All this I have proved in wisdom. I said, “I will be wise;” but it was far from me.
24 Bilgelik denen şey Uzak ve çok derindir, onu kim bulabilir?
That which is, is far off and exceedingly deep. Who can find it out?
25 Böylece, bilgelik ve çözüm aramaya, incelemeye, kavramaya, Kötülüğün akılsızlık, akılsızlığın delilik olduğunu anlamaya kafa yordum.
I turned around, and my heart sought to know and to search out, and to seek wisdom and the scheme of things, and to know that wickedness is stupidity, and that foolishness is madness.

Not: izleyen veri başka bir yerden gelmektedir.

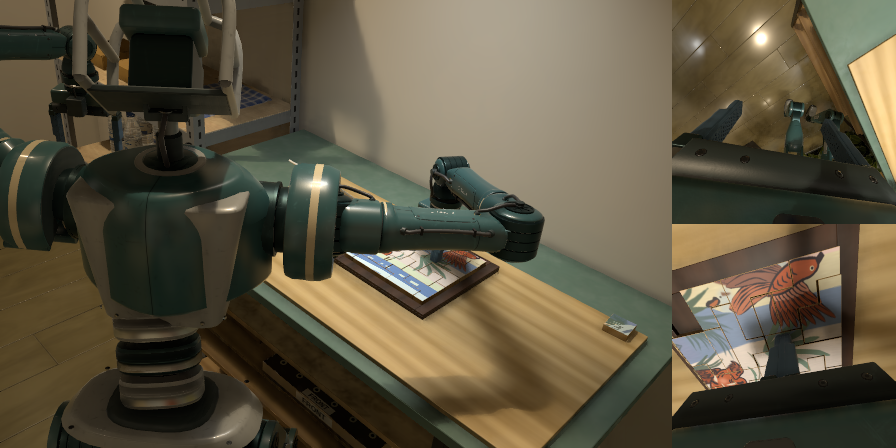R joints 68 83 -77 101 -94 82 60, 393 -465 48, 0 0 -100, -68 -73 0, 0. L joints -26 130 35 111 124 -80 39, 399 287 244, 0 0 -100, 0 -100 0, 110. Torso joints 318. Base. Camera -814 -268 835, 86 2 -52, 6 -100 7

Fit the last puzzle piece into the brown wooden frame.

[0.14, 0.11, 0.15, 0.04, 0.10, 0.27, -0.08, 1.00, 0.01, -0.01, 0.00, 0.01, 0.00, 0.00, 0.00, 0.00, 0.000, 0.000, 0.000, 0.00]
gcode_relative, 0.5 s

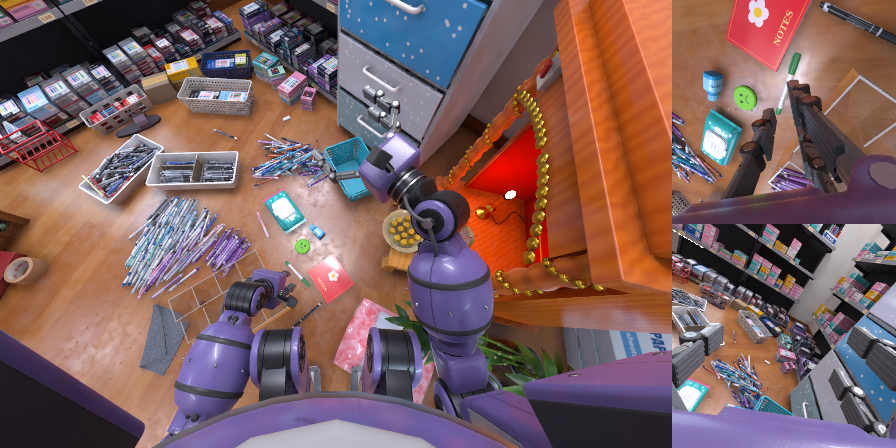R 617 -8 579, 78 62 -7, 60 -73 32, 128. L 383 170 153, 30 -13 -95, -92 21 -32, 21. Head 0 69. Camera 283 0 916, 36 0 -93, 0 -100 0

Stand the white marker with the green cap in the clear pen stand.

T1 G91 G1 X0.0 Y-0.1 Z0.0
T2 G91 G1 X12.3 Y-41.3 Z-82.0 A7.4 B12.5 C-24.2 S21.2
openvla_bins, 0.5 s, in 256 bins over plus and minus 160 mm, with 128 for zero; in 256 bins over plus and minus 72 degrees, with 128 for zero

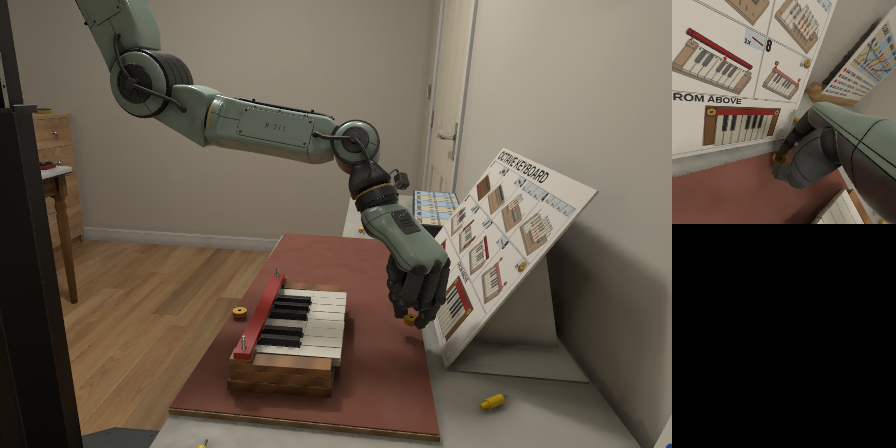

26 Kimi kadını ölümden acı buldum. O kadın ki, kendisi tuzak, yüreği kapan, elleri zincirdir. Tanrı'nın hoşnut kaldığı insan ondan kaçar, Günah işleyense ona tutsak olur.
I find more bitter than death the woman whose heart is snares and traps, whose hands are chains. Whoever pleases God shall escape from her; but the sinner will be ensnared by her.
27 Vaiz diyor ki, “Şunu gördüm: Bir çözüm bulmak için Bir şeyi öbürüne eklerken
“Behold, I have found this,” says the Preacher, “to one another, to find an explanation
28 –Araştırıp hâlâ bulamazken– Binde bir adam buldum, Ama aralarında bir kadın bulamadım.
which my soul still seeks, but I have not found. I have found one man among a thousand, but I have not found a woman among all those.
29 Bulduğum tek şey: Tanrı insanları doğru yarattı, Oysa onlar hâlâ karmaşık çözümler arıyorlar.”
Behold, I have only found this: that God made mankind upright; but they search for many inventions.”